Syfe is based in Singapore where it has enjoyed recent success with real-estate investment trusts, in a partnership with Singapore Exchange. This is part of a trend of broadening the kind of asset classes that robo-advisors make available.

“This isn’t just a new product,” Arora said. “It’s part of a shift in how people think about money. People are at home due to COVID, bank interest rates are declining, there’s a hunt for yield. The cost of living is rising but bank accounts are flat.”

This is a global phenomenon but it’s acute in Asia. The region’s savings culture means 40 percent of household wealth sits in banks, versus only 10 to 15 percent in the West. Against inflation, these accounts are losing money, which is leading people to take a bigger interest in accessing stocks and other assets.

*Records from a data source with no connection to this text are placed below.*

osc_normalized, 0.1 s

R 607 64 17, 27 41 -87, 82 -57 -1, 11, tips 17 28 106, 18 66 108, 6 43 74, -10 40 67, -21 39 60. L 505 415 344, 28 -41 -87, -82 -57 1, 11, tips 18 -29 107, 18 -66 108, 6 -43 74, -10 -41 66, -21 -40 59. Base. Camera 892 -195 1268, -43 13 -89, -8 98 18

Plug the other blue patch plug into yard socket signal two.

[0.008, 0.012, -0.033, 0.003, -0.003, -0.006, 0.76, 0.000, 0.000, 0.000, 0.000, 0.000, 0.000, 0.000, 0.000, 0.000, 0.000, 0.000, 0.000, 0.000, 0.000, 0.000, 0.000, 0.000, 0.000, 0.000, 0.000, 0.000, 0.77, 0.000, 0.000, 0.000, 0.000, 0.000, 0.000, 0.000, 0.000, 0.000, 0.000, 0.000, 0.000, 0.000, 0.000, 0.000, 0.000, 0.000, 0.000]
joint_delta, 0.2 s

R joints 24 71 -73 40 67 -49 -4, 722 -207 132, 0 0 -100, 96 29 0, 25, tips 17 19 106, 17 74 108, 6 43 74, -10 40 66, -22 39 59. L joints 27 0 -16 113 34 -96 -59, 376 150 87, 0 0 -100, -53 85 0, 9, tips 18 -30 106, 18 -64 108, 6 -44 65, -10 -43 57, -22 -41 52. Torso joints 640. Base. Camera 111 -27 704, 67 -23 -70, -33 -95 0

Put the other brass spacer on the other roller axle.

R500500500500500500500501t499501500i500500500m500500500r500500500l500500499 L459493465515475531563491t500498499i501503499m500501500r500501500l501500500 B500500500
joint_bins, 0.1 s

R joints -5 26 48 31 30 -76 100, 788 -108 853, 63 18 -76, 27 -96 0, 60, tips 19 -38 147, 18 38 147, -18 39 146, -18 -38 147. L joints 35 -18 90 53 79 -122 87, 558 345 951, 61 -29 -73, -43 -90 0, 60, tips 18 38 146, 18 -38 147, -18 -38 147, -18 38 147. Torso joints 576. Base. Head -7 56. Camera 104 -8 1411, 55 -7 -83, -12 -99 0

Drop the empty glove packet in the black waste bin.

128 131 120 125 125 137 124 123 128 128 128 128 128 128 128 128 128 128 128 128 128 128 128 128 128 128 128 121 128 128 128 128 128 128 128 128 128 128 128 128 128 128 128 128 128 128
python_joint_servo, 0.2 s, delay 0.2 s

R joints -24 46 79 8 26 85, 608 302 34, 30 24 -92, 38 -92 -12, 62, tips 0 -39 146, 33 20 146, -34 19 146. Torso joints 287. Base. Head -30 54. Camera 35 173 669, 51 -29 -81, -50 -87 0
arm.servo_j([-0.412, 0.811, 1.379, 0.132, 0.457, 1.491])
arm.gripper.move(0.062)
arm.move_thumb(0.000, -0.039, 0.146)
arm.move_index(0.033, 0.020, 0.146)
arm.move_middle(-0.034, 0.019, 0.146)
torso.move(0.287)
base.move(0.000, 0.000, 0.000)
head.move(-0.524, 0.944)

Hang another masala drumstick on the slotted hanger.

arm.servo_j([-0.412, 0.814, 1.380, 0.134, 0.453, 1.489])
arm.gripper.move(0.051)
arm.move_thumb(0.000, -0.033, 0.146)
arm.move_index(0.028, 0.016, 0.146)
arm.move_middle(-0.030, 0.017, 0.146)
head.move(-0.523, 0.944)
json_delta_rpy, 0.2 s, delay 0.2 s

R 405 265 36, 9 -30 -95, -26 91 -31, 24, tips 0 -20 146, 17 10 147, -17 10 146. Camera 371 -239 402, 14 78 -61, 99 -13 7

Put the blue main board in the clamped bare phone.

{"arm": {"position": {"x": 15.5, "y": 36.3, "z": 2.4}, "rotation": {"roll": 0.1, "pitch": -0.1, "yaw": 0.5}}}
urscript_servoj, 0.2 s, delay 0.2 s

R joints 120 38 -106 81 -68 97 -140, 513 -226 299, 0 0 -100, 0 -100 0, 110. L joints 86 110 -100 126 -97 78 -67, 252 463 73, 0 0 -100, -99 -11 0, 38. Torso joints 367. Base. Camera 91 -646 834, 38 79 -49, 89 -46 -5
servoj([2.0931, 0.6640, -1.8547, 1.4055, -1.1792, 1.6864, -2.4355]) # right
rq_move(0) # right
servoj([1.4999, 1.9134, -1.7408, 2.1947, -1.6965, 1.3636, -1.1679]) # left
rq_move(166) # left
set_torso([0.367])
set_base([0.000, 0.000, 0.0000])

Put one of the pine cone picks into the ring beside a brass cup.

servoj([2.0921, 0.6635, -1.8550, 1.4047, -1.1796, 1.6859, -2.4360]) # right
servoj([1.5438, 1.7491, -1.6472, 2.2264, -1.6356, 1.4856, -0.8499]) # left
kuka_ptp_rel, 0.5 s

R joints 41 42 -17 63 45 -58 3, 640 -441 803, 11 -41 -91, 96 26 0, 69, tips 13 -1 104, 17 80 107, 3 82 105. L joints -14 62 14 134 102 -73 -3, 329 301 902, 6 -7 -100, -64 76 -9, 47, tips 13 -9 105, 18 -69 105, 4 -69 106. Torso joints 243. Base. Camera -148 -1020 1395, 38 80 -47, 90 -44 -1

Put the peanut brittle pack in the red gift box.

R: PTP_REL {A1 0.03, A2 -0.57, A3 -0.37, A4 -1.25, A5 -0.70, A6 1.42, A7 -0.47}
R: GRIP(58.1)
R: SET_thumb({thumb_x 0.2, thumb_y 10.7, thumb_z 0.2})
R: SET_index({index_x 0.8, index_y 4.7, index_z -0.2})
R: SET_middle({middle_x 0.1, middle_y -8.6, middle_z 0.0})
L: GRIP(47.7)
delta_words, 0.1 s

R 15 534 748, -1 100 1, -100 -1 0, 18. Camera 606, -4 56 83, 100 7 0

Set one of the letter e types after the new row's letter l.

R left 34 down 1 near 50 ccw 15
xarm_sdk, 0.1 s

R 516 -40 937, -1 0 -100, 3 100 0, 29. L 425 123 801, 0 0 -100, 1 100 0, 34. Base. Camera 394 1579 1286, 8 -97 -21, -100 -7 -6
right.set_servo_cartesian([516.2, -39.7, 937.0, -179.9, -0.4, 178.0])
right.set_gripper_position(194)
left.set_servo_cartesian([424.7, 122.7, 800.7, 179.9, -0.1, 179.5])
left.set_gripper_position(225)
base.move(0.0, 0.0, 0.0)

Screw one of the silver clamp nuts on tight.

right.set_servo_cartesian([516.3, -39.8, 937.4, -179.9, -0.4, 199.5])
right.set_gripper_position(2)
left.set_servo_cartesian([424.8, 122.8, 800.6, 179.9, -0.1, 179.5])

Technology is making it easier for retail investors to navigate what has been a complicated, intimidating experience. “I still think we’re only seeing the tip of the iceberg,” Arora said.

For example, Syfe now offers a product that competes with bank deposits, in which people can automatically put part of their salary into money-market accounts that offers a higher return, with no restrictions. Technically it’s a different risk profile to a bank account, but the fund allocates mainly to Singapore government-backed securities.

Syfe makes money by structuring rebates. As an institutional investor, it gets preferential pricing in the market, a savings it passes to the consumer. Arora says the company may add fees later, but the priority for now is to push growth and user acquisition. He says, however, that every customer is profitable for the business.